At work I replaced a single drive in a HP DL380 RAID 5 array. The drive was only giving SMART 1720 errors (imminent failure) and HP wanted the drive back due to warranty conditions, so the question came up of erasing any data on the drive.

I got conflicting advice – some people said that you would definitely be able to read data off the drive, and other people said that because it was part of a RAID 5 array, it was impossible to reconstruct the array, so the drive could be sent back with no worries. I decided to test how much data could be read from a single drive from a three disk RAID 5 array.

Details of the server: HP DL380, Smart Array P400 controller. The RAID 5 array was configured with two logical volumes.

Details of the drive:

72GB 2.5" Serial Attached SCSI (SAS) SFF
Single Port Hot-Plug 15K HDD
Option Part# 431935-B21
Spare Part# 432321-001
Assembly Part# 431930-002
Model# DH072ABAA6

Due to physical access issues the drive was taken out of the server and installed in a standard desktop PC running Windows XP with a Promise FastTrak TX2650 SAS controller card. After installing the TX2650 drivers the SAS drive was recognised as a standard hard drive using JBOD, so it immediately appeared as a logical drive in Windows XP. Here’s the card and drive (fortunately the TX2650 comes with all the cables that you need):

I ran PhotoRec directly on the SAS drive:

After about two hours PhotoRec finished:

Those recovered files total about 8Gb (the original RAID 5 array contained about 50Gb of data). From our perspective, the best hit is searching for a certain prefix “PATNOK” that we use in files for daily demographics imports:

Each of those 1443 files contains at least one set of patient details (name, address, Medicare number, date of birth, phone number, next of kin, next of kin contact details).

That’s a clear example of sensitive data coming off a single drive from a RAID 5 array.

The success rate for larger files was pretty low, I suspect due to the fact that data is striped on a RAID 5 disk.

Archived Comments

Date: 2012-08-22 11:20:16 UTC

Author: Pgt

Thanks for sharing

Date: 2013-08-11 20:10:36.618802 UTC

Author: Escondido

Thanks Carlo, this is a great test and great information. Did you actually open up any of the text files to confirm the data was intact?

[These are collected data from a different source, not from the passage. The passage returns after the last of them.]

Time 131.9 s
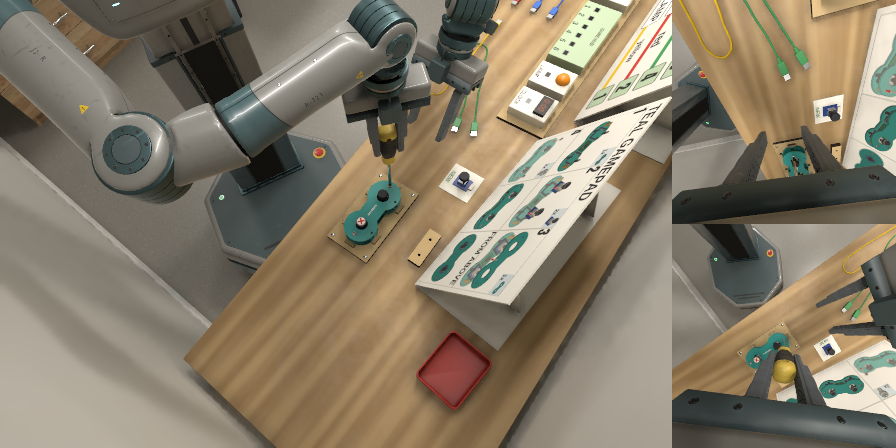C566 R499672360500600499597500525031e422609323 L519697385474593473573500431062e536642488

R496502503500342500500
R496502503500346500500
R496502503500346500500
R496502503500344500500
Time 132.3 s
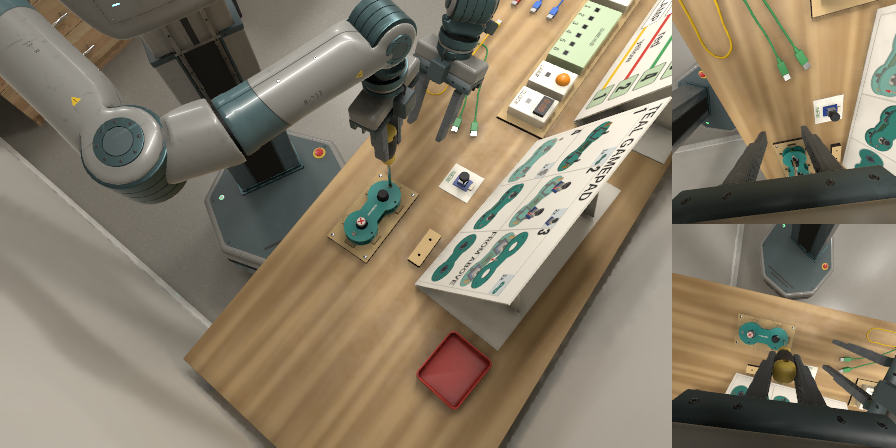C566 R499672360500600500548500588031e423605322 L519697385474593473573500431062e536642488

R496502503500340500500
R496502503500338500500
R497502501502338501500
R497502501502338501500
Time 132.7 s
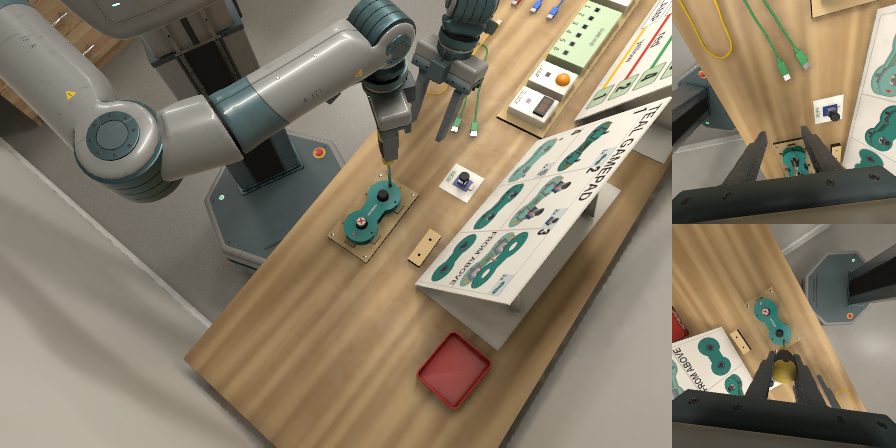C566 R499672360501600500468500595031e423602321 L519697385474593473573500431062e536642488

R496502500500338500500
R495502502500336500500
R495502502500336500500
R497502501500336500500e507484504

Date: 2013-08-11 20:20:03.180561 UTC

Author: Carlo

Yes, they were intact. From memory, and this is a few years ago, I ran shred on the nearly dead drive to wipe it.

Date: 2013-10-06 12:34:11.421942 UTC

Author: SAM

Thanks man for this wonderful information, U helped me a lot with ur test, I’m having a dell server with SAS raid 5 configuration, one of the hard drivers got failed, by mistake they did something prevented us to complete the normal procedure of replacing the hard drive and to continue with the standard raid 5 features as we all know, so now I’m having the tow remained SAS hard drives & was looking for a way of how to read the contained data till I read ur post here, and as I understood that I can buy the Promise FastTrak TX2650 SAS controller card to attach both hard drives on it to be able to retrieve data,,

Thank U very much and hope I get my data back,,

Date: 2014-03-21 07:47:48.079679 UTC

Author: KETAN

Thanks for sharing Carlo , its huge security risk . I was searching online for quite sometime and fortunately your experiment will help many to conclude that they need additional security to protect data. Kind regards

Date: 2016-08-21 10:12:03.833736 UTC

Author: johnstone

Hey

This looks good information. I would like to know if you were able to retrieve your data from all the disks. another thing does this card work with all types of SAS drives?